The witness looked at me. What could I do? She’s the one who built a castle out of sand. There was no way I could stop the incoming tide.
At last she said, “I don’t know what to do.”
“Let me help you out.” Victoria had dropped her courtroom voice. Now she spoke in a tone you’d use to give advice to a troubled friend. Girlfriend to girlfriend. “You never lived in Boston, did
you?”
Tears welled in Ann Cavendish’s eyes. Real tears. Not stage tears.
“No,” she whispered. “I never lived there.”
“And you never dated Clark Calvert?”
“I did not.” Sobbing now.
“And therefore he never choked you?”
“He never did.”
“And obviously, he did not rape you?”
“That’s correct. I’m sorry.”
What the hell! What the hell, Jane Smith, Ann Cavendish, the Belle of Bullshit?
My mind wandered. Years ago, I was offered a job coaching prep-school football in Vermont. Autumn leaves. Alumni picnics. Skinny rich kids tossing a ball. Why the hell didn’t I take the job?
“Thank you, Ms. Cavendish.” Victoria spoke softly, compassionately. She had ripped my case to shreds, but oh so elegantly that I could not help but admire the work.
I respect artistry, even when I’m the piece of stone being sculpted.
“I must ask you one more question,” Victoria said. “If I don’t, Judge Gridley surely will.”
Ann Cavendish nodded. Victoria had become her friend, guiding her through these alligator-infested waters.
“How did you come to be in this courtroom today?”
The witness looked at me, and a bolt of fear shot up my spine.

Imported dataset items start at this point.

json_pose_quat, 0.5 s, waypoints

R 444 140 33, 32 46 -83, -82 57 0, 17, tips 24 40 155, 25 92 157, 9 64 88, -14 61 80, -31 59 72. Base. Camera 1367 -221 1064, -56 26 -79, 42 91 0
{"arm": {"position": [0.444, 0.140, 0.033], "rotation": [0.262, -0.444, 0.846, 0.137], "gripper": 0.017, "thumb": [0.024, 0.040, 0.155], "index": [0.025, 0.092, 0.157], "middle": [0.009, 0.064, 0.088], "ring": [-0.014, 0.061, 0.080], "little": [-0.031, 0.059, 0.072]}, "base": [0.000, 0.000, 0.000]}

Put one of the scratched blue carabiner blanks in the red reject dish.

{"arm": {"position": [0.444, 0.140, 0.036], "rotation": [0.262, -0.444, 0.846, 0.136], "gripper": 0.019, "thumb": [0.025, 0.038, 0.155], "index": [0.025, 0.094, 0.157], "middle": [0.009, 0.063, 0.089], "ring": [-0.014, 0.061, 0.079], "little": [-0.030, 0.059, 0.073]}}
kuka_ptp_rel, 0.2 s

I didn’t bribe you. Or if I did, I don’t remember. No. No. I didn’t. You were a name on a slip of paper. I was suckered.
Don’t lie! Not now.
Her head swiveled past me toward the gallery. Her eyes stopped at the first row where Pepe Suarez and J. T. Wetherall squirmed in their seats, or so it seemed to me.
“That man,” Ann Cavendish said. “The large man with the bad teeth.”

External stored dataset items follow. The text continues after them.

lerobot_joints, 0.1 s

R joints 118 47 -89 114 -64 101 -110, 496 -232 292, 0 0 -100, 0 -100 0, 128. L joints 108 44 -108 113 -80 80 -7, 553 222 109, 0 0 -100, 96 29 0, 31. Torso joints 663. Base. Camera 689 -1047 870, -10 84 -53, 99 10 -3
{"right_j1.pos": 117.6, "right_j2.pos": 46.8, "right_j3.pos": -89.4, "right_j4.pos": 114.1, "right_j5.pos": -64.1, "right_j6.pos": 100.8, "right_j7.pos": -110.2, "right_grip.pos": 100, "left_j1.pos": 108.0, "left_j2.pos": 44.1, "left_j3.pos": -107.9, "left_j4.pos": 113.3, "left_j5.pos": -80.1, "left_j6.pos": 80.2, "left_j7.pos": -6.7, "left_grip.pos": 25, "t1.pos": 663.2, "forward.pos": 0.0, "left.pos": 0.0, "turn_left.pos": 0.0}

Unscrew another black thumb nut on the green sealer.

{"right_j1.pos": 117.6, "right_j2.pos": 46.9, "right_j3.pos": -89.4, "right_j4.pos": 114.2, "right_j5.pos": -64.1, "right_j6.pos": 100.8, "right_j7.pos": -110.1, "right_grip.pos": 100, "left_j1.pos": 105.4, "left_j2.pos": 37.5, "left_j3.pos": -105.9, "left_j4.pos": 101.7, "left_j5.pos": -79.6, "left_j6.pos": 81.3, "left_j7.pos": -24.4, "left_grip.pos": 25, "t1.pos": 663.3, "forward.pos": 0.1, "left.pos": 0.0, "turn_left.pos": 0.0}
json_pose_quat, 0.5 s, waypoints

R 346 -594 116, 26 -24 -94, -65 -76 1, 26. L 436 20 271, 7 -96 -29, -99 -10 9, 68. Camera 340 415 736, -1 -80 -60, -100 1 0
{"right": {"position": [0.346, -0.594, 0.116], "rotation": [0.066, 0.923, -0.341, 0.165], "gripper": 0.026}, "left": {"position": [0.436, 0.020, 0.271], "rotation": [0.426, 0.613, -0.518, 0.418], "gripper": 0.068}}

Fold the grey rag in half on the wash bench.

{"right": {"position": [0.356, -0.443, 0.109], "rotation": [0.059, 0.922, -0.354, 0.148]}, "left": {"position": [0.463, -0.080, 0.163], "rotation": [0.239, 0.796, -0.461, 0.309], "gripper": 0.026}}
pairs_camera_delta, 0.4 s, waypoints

J. T. Wetherall. Dirty cop turned bagman.
“He came to see me at a rehearsal in Atlanta,” she continued. “Said he was a private investigator. He had all these facts about Dr. Calvert. Where he lived in Boston, where he worked, the bad things he’d done. He told me Calvert had killed his wife. I’d be doing a public service. All I had to do was be an actress in court. And he paid me thirty thousand dollars in cash.”